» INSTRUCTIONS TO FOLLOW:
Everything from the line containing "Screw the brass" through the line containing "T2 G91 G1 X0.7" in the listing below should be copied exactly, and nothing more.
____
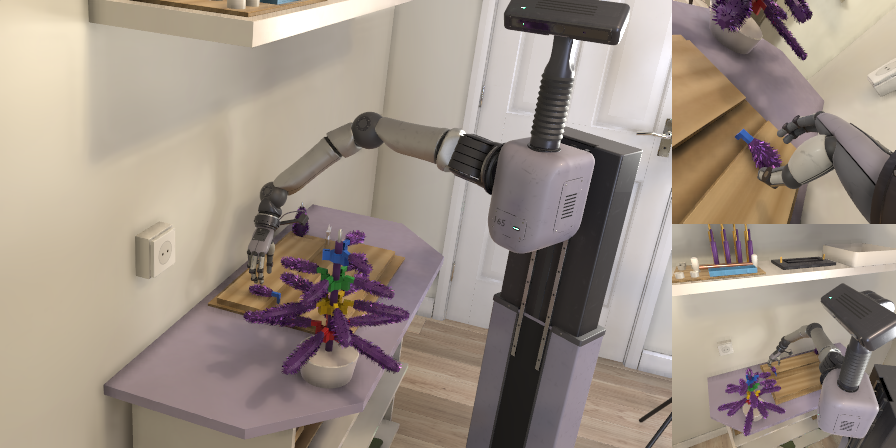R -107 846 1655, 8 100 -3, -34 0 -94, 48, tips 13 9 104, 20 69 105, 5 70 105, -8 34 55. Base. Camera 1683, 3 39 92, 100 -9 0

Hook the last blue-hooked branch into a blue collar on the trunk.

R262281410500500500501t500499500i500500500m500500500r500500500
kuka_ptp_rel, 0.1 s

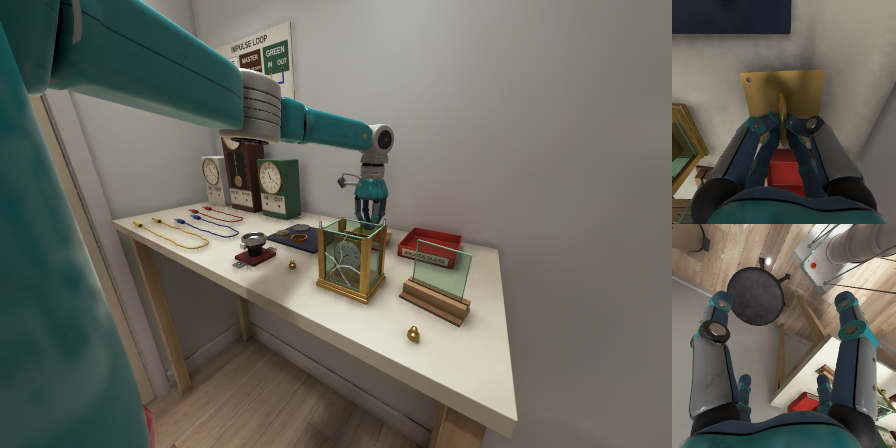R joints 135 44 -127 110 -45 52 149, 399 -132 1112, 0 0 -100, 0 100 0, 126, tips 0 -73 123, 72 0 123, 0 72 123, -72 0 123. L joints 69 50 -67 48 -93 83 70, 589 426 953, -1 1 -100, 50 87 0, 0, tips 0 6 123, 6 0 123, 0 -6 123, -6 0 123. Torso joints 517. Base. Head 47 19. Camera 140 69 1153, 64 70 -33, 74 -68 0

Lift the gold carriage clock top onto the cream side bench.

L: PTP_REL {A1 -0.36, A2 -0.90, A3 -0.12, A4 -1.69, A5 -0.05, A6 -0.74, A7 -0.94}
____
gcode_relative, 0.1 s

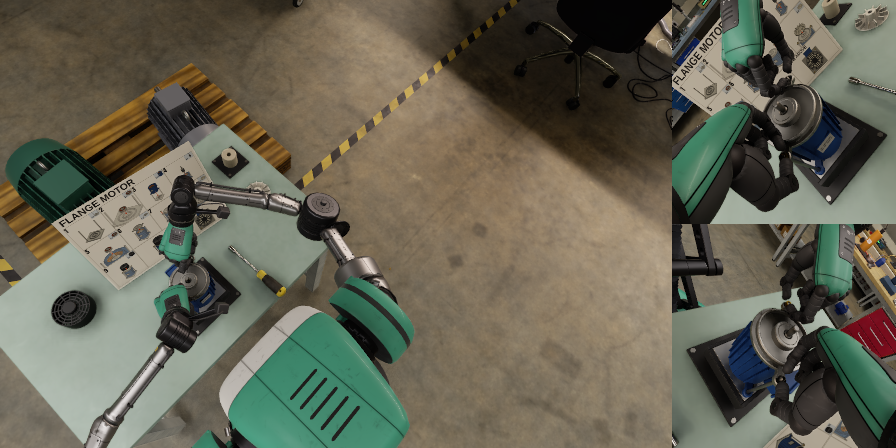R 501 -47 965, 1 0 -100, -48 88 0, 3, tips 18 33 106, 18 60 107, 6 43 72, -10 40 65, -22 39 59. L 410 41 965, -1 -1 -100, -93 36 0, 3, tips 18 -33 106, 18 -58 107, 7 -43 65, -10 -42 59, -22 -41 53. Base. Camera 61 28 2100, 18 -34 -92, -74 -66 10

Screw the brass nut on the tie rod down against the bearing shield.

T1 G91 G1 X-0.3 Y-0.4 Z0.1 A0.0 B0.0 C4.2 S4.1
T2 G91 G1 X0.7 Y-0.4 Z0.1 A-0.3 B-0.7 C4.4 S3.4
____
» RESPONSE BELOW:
Screw the brass nut on the tie rod down against the bearing shield.

T1 G91 G1 X-0.3 Y-0.4 Z0.1 A0.0 B0.0 C4.2 S4.1
T2 G91 G1 X0.7 Y-0.4 Z0.1 A-0.3 B-0.7 C4.4 S3.4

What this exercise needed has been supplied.